Passive Key Enty System.

I read your link and the one thing that was said on this subject was this.

"The PKE key fob and the vehicle module both contain transceivers that communicate wirelessly to detect each other. The module in the vehicle continually sends out encoded messages; when the key fob is in range, it responds. If the encrypted messages are correct, they identify the vehicle and key fob to each other, and the door unlocks."

I see it there but I'm still not believing that the system works in this way. Why would the system continually broadcast? That signal right there may allow the bad guys to gain access. If that signal is not available, the system is more secure.

Mazda calls their system Advanced Keyless Enty System. Does that differ from the PKE system? I believe that it does.

 

[MrViking]

There's little battery drain on the car to keep the zone always in place. Big battery, little zone the uses very little power. The fob is also is in a low power mode until it is in the zone.

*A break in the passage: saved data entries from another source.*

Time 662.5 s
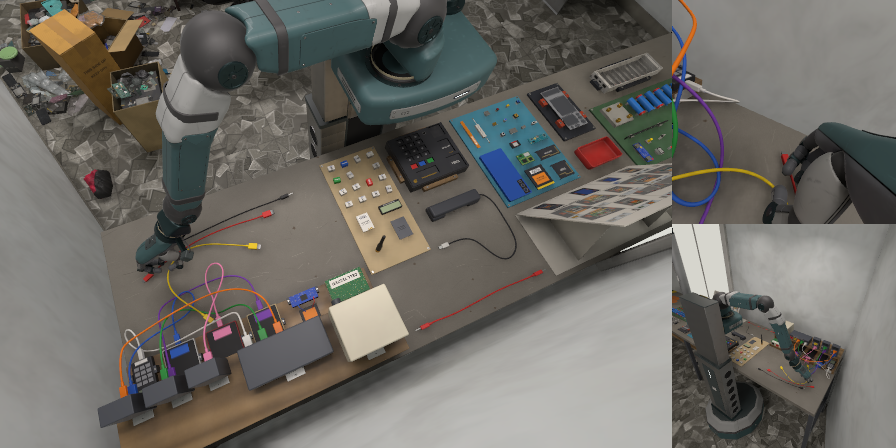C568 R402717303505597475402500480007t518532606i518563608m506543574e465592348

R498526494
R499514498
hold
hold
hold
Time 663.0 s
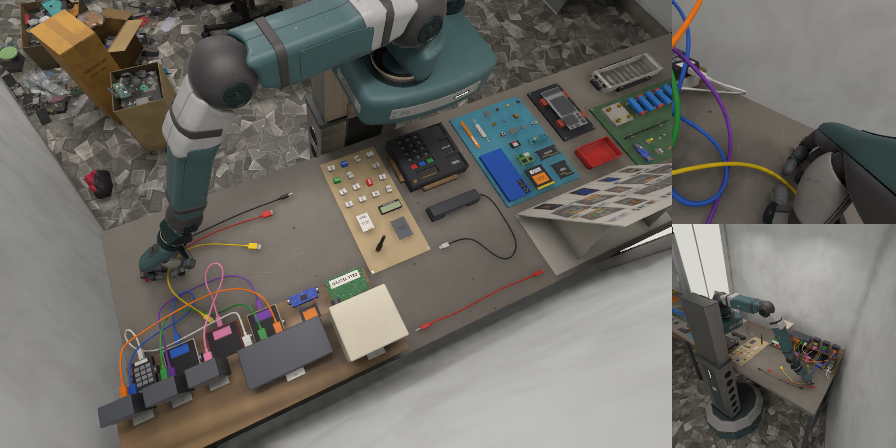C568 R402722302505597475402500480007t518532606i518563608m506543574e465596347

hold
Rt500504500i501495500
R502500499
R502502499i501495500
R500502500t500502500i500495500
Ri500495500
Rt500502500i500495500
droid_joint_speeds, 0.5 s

As far as the signal being there around the car all the time? Your home wireless is there for anyone to steal and it advertises that it's there for the taking! But they can't because there's security protocols employed to prevent it. Unless they have specific tools to do so, they have no access. Sound familiar? It's also no different than a bad guy walking up to your computer and trying to log in. To do so they need your password and your cell or email if you have MFA turned on. In more secure environments, even with that, only specific devices are allowed access. Most cars have only 4 spots for key fob IDs. So unless some can spoof you fob ID or trick your car or fob into thinking the fob is in the "zone", there's no way to unlock or start the car via the fob.

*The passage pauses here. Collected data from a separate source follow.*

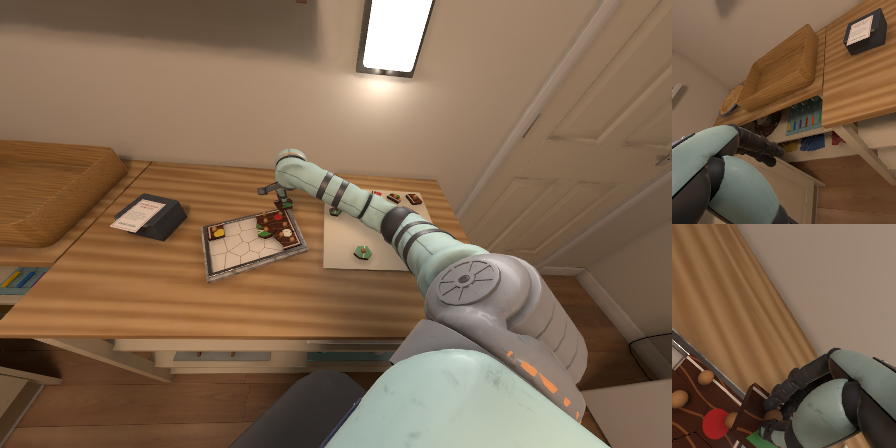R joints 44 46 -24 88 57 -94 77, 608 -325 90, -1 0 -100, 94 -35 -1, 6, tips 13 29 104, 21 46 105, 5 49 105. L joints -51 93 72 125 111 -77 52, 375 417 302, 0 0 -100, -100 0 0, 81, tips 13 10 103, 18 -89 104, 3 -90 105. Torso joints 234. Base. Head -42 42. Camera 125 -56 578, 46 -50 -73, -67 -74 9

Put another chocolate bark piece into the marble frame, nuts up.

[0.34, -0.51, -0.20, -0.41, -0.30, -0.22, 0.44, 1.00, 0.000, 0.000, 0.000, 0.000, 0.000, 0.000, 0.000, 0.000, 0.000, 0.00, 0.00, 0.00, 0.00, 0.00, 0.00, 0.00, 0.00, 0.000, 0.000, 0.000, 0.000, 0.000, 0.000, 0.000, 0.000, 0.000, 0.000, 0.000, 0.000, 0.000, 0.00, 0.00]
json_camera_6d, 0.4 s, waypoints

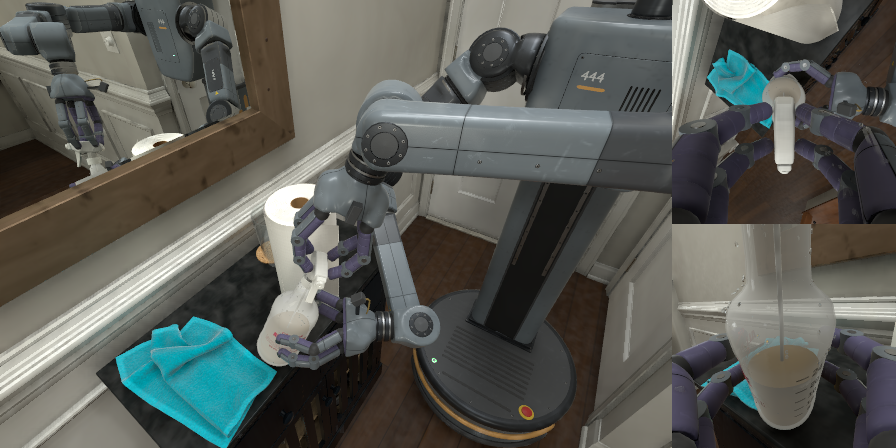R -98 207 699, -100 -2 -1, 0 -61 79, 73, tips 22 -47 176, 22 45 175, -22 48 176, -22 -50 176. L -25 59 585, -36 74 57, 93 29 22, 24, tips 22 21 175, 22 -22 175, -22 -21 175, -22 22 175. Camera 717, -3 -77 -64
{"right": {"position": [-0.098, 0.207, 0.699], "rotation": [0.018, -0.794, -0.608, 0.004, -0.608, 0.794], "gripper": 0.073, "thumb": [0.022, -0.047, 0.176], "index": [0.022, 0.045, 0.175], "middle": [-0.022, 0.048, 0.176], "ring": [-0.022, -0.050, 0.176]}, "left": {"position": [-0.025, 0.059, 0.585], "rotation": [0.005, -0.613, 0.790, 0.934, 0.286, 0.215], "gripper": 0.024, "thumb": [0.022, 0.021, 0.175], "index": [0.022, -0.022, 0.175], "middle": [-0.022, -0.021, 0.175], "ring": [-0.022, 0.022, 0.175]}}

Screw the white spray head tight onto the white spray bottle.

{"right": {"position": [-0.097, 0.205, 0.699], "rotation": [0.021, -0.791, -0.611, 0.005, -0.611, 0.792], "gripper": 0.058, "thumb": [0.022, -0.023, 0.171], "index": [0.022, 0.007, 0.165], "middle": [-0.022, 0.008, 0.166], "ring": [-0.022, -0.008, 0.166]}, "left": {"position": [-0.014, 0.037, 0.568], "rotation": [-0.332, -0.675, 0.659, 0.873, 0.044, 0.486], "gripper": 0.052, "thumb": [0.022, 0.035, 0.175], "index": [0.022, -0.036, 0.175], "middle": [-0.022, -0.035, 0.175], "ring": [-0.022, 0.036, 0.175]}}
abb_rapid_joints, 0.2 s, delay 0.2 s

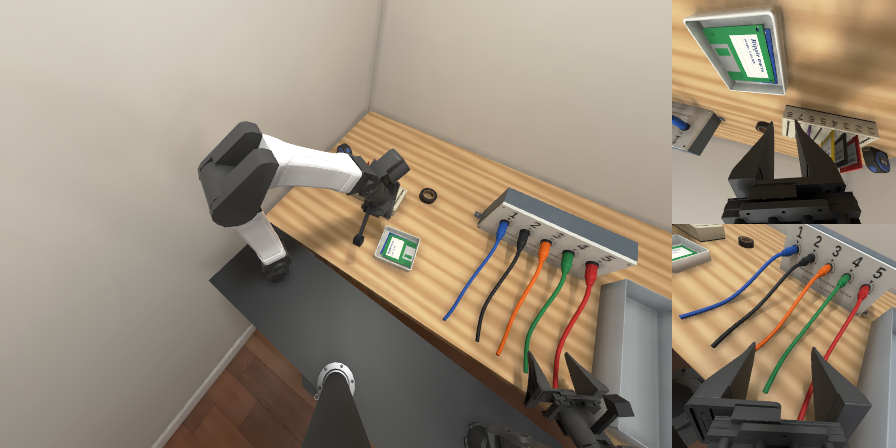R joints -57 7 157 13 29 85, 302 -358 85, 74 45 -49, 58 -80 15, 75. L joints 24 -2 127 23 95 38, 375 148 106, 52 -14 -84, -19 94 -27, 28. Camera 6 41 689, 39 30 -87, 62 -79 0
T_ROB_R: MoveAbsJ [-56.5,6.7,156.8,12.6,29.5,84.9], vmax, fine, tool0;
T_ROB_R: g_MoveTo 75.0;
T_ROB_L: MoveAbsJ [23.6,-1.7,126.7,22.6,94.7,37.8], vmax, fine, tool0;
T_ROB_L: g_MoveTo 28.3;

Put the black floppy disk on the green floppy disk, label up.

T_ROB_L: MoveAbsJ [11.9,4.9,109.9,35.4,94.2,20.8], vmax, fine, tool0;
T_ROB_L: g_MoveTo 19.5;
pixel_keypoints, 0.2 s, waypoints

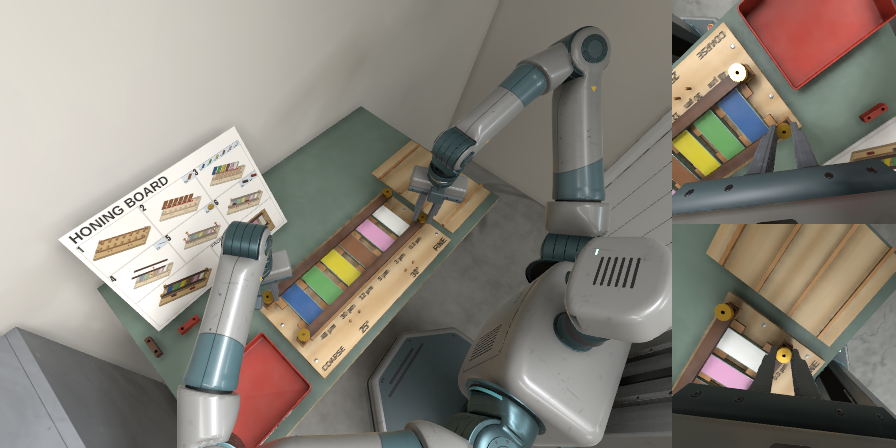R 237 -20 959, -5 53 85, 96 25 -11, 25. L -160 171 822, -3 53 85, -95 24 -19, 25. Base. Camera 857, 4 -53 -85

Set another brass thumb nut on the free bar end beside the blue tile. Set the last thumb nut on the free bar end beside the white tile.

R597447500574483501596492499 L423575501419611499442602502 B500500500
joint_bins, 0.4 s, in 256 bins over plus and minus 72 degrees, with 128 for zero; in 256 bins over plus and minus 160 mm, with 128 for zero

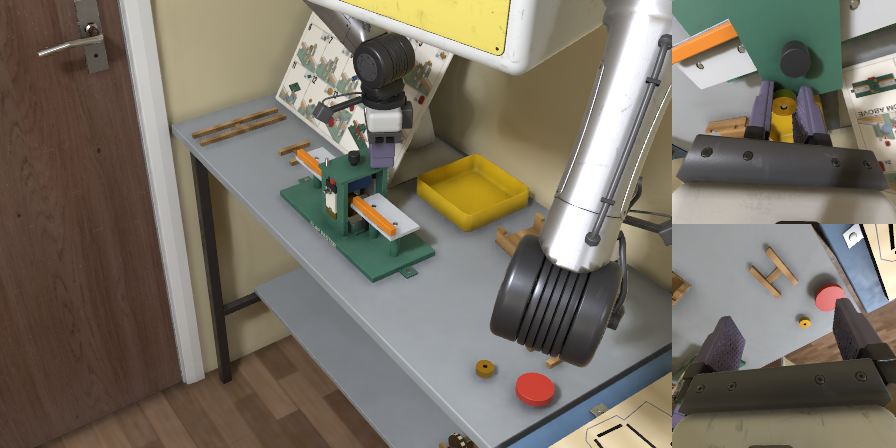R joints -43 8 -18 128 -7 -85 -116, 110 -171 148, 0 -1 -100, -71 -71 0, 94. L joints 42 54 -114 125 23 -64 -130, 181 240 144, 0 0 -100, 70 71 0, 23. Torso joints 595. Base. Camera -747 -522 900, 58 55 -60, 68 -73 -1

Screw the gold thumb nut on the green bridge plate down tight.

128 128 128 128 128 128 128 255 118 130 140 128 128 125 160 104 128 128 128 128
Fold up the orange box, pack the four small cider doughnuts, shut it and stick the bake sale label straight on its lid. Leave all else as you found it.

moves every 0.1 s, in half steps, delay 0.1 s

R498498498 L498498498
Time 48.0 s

Other than that, I don't know what to tell you other than it's your prerogative to think whatever you want. I have no beef whatsoever with that and for all I know, I'm being trolled and playing right along.

 

[Conrad 16.5]

There's little battery drain on the car to keep the zone always in place. Big battery, little zone the uses very little power. The fob is also is in a low power mode until it is in the zone.

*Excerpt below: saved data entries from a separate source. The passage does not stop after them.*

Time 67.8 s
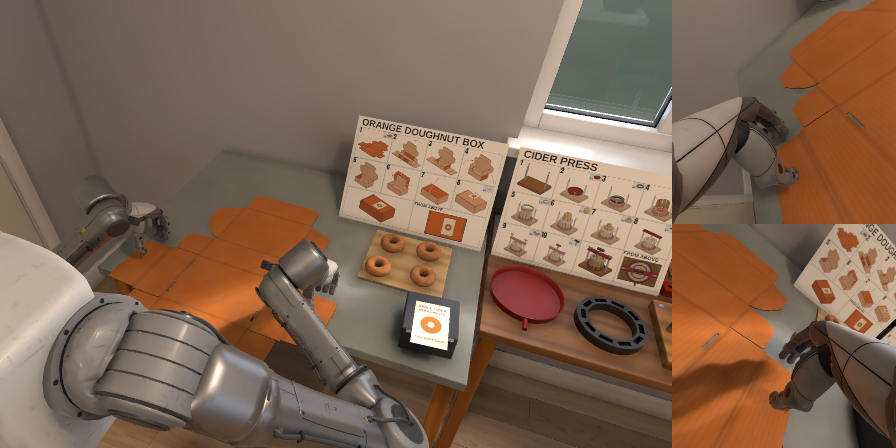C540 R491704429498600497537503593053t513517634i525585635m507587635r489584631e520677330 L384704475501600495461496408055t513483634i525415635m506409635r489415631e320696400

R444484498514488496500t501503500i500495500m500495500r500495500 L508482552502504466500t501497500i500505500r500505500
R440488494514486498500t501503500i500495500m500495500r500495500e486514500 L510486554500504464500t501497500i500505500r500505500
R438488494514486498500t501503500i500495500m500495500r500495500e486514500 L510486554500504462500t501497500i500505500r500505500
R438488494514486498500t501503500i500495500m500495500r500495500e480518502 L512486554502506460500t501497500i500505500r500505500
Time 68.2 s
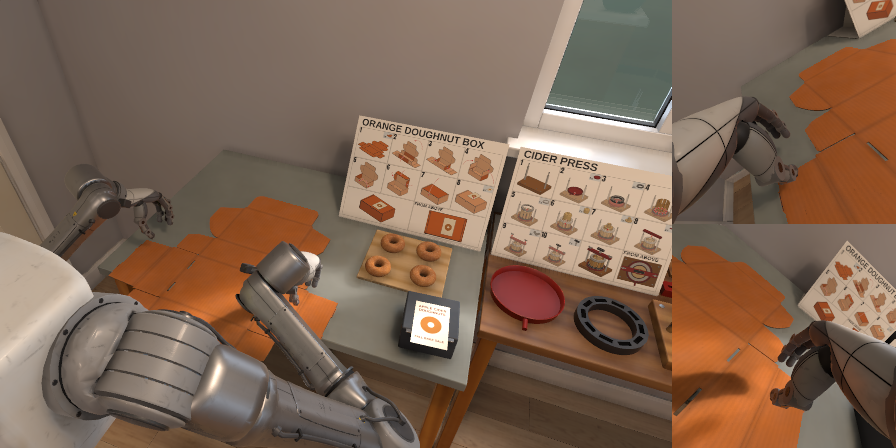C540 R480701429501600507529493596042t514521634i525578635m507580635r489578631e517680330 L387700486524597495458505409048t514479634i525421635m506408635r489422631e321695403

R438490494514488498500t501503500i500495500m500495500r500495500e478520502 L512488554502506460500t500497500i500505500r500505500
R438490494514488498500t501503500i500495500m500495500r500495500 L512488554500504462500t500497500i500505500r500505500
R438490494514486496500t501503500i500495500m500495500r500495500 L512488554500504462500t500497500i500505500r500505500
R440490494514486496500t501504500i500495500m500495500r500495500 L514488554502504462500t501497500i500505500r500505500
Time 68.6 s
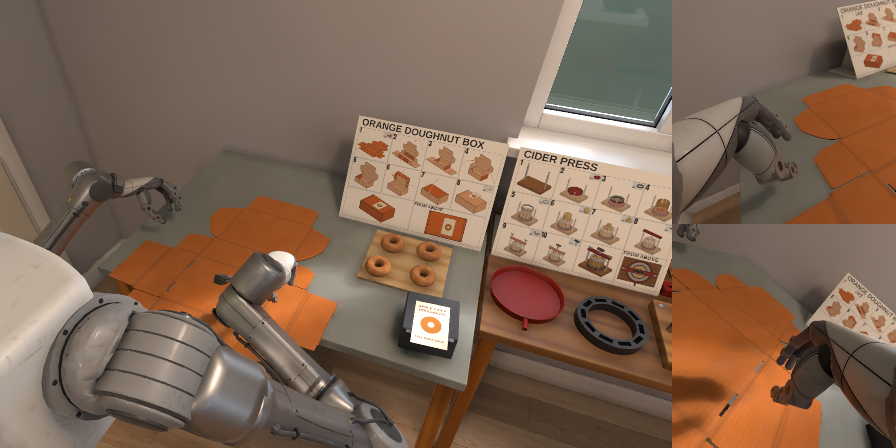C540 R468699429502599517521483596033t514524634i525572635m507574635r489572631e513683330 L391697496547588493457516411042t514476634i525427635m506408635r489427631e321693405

As far as the signal being there around the car all the time? Your home wireless is there for anyone to steal and it advertises that it's there for the taking! But they can't because there's security protocols employed to prevent it. Unless they have specific tools to do so, they have no access. Sound familiar? It's also no different than a bad guy walking up to your computer and trying to log in. To do so they need your password and your cell or email if you have MFA turned on. In more secure environments, even with that, only specific devices are allowed access. Most cars have only 4 spots for key fob IDs. So unless some can spoof you fob ID or trick your car or fob into thinking the fob is in the "zone", there's no way to unlock or start the car via the fob.

Other than that, I don't know what to tell you other than it's your prerogative to think whatever you want. I have no beef whatsoever with that and for all I know, I'm being trolled and playing right along.

There is NO reason to have the car constantly broadcasting a signal, NONE.

I'll agree to disagree on this. In the long run, it makes no difference.